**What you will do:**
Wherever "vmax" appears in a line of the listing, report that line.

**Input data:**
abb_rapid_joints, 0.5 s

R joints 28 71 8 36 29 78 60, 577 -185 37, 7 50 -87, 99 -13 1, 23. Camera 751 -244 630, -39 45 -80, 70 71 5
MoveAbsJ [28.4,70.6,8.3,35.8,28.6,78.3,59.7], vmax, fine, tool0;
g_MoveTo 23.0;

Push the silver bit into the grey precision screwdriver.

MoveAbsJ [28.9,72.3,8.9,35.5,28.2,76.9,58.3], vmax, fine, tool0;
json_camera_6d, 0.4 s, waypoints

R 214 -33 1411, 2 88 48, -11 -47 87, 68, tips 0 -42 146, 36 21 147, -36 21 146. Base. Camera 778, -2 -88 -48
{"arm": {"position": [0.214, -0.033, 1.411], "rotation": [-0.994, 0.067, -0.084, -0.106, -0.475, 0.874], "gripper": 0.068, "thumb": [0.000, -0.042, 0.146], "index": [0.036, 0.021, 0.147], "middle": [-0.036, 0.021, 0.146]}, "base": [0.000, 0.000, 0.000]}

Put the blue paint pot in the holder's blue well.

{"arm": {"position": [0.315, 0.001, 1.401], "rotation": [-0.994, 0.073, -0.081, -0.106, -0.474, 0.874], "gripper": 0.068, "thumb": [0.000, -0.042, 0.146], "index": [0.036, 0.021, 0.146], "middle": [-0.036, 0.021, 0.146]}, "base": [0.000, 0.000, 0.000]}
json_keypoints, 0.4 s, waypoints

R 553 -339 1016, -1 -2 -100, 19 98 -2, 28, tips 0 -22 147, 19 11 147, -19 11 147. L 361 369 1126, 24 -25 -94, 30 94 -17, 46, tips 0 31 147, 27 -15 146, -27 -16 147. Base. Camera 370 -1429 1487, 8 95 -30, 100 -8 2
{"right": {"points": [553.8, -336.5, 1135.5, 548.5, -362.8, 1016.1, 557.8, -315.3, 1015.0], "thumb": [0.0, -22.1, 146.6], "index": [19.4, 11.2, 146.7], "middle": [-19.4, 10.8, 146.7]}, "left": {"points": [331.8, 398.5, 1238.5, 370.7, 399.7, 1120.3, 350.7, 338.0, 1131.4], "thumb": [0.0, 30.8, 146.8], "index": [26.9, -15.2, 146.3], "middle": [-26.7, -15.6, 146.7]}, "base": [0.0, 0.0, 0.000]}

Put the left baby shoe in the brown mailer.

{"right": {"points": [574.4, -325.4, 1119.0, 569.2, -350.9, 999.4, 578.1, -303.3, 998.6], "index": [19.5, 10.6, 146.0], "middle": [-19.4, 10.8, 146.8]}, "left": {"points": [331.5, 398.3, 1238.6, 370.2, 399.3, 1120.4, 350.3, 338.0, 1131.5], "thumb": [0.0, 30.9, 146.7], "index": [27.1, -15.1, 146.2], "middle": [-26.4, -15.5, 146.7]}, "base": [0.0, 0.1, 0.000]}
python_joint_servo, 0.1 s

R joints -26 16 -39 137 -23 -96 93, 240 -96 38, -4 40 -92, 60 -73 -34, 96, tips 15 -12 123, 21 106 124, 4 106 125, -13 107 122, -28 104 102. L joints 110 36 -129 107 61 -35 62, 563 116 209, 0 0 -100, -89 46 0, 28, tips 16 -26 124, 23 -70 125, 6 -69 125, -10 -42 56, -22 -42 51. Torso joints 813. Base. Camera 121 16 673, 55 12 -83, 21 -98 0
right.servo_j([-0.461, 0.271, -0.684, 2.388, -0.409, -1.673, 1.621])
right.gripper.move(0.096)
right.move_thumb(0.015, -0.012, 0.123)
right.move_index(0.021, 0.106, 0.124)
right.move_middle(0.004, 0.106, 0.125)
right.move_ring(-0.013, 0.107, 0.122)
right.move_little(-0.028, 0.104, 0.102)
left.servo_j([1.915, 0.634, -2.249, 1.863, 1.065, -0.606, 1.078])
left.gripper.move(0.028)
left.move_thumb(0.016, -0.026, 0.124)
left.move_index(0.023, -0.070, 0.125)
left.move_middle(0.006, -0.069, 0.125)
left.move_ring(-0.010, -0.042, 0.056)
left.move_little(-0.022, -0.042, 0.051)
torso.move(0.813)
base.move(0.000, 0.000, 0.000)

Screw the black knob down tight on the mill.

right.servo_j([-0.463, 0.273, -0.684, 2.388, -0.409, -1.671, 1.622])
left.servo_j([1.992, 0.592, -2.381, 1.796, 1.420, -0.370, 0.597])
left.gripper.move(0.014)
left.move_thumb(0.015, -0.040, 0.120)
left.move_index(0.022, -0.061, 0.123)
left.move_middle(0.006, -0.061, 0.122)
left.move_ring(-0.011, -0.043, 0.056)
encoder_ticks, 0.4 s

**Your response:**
MoveAbsJ [28.4,70.6,8.3,35.8,28.6,78.3,59.7], vmax, fine, tool0;
MoveAbsJ [28.9,72.3,8.9,35.5,28.2,76.9,58.3], vmax, fine, tool0;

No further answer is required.